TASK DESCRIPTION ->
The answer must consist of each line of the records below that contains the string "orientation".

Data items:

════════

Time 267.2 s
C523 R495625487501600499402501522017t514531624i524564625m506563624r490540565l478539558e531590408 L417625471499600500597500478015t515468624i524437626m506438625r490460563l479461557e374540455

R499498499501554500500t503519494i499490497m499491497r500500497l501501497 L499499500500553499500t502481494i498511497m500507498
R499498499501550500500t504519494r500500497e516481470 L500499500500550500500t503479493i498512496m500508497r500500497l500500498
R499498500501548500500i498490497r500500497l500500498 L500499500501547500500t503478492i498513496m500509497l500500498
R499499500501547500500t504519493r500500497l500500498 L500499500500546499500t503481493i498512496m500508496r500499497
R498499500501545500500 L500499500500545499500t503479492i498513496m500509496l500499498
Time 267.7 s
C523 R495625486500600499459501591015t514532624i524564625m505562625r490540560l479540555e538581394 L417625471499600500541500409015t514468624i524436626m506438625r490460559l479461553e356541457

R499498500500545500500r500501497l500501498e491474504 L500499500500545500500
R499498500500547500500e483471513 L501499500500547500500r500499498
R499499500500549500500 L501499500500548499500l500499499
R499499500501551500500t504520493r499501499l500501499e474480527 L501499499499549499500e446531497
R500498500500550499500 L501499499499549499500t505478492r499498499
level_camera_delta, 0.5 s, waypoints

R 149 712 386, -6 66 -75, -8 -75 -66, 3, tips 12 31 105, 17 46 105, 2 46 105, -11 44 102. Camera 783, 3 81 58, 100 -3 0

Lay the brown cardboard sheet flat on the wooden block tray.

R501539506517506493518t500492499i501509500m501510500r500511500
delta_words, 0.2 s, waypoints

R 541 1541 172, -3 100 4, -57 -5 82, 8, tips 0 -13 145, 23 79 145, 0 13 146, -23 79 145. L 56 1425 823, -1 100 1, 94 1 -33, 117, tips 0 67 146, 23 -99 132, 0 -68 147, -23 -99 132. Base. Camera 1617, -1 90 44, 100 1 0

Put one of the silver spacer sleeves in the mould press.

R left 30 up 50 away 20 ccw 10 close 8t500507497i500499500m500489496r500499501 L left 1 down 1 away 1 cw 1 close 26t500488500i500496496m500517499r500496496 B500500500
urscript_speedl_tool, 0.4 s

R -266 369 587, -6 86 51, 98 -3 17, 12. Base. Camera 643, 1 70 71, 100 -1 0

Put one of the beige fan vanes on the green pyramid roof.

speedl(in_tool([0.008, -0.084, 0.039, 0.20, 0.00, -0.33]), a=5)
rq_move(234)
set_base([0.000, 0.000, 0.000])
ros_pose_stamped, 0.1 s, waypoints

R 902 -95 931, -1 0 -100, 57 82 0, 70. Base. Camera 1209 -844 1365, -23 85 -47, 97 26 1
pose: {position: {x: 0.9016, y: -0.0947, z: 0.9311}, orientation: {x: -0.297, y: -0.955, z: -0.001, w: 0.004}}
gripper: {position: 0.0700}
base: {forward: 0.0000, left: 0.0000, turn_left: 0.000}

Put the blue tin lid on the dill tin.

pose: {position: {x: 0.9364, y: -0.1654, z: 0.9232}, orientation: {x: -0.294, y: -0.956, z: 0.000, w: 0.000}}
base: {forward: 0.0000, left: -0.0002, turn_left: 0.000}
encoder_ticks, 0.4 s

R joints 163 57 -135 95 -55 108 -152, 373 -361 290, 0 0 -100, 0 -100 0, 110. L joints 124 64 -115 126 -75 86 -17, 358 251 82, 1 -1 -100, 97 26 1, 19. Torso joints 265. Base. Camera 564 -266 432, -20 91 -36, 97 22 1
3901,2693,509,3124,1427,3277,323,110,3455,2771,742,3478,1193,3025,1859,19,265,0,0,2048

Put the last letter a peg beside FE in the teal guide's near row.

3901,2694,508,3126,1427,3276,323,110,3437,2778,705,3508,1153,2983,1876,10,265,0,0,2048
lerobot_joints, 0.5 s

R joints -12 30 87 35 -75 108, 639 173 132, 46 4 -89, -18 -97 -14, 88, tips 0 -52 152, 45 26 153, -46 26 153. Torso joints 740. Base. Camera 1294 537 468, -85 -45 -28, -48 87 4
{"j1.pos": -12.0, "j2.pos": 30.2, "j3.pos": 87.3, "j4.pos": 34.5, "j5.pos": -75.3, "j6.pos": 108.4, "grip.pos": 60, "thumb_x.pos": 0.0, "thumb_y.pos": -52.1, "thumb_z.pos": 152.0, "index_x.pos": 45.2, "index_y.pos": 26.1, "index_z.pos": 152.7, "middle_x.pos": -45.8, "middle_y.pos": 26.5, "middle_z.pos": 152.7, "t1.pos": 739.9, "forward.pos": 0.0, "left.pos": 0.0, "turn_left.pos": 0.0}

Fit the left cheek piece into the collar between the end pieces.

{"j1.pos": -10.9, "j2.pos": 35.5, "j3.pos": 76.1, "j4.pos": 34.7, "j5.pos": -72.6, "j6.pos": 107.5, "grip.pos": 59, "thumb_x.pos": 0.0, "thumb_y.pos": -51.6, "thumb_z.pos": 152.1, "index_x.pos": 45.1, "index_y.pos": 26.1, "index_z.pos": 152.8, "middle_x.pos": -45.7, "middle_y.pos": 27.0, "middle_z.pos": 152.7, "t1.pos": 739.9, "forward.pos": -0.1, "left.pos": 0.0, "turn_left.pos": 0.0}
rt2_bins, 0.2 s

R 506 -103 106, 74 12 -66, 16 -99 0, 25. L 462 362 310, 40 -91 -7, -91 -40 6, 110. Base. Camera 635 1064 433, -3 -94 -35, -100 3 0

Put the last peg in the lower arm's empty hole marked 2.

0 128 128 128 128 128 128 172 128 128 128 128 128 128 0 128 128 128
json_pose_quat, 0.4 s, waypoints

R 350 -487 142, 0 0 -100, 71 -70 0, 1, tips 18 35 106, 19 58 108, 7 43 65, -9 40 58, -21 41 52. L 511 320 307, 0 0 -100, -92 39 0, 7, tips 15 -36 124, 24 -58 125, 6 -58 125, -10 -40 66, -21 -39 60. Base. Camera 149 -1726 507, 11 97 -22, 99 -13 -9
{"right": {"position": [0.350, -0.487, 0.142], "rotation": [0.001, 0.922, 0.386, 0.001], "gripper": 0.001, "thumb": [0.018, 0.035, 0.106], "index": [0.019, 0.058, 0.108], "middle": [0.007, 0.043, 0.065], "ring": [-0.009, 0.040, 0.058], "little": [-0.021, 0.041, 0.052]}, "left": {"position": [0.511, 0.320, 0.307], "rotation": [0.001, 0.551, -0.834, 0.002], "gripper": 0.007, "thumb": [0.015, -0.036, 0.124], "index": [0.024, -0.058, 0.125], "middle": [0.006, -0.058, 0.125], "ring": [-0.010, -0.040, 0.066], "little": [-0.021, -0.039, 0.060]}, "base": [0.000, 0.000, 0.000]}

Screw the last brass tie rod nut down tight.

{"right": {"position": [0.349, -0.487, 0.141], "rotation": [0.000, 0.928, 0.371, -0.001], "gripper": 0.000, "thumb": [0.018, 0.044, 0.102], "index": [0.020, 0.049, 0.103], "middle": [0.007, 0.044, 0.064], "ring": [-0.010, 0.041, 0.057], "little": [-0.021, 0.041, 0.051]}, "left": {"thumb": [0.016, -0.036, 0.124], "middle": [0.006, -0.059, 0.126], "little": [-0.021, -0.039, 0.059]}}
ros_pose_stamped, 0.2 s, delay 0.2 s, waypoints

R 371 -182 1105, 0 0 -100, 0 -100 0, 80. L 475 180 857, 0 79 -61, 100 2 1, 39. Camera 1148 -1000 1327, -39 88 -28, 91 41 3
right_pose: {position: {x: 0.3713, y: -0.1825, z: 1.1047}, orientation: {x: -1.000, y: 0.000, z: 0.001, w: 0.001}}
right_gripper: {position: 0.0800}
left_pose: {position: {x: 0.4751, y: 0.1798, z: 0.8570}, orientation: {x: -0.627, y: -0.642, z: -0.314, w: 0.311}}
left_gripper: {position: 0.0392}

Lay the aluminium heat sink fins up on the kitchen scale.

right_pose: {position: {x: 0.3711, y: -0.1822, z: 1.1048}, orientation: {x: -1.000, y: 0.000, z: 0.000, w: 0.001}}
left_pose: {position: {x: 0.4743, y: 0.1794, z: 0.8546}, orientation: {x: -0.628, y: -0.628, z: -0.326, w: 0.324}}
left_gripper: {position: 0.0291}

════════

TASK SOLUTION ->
pose: {position: {x: 0.9016, y: -0.0947, z: 0.9311}, orientation: {x: -0.297, y: -0.955, z: -0.001, w: 0.004}}
pose: {position: {x: 0.9364, y: -0.1654, z: 0.9232}, orientation: {x: -0.294, y: -0.956, z: 0.000, w: 0.000}}
right_pose: {position: {x: 0.3713, y: -0.1825, z: 1.1047}, orientation: {x: -1.000, y: 0.000, z: 0.001, w: 0.001}}
left_pose: {position: {x: 0.4751, y: 0.1798, z: 0.8570}, orientation: {x: -0.627, y: -0.642, z: -0.314, w: 0.311}}
right_pose: {position: {x: 0.3711, y: -0.1822, z: 1.1048}, orientation: {x: -1.000, y: 0.000, z: 0.000, w: 0.001}}
left_pose: {position: {x: 0.4743, y: 0.1794, z: 0.8546}, orientation: {x: -0.628, y: -0.628, z: -0.326, w: 0.324}}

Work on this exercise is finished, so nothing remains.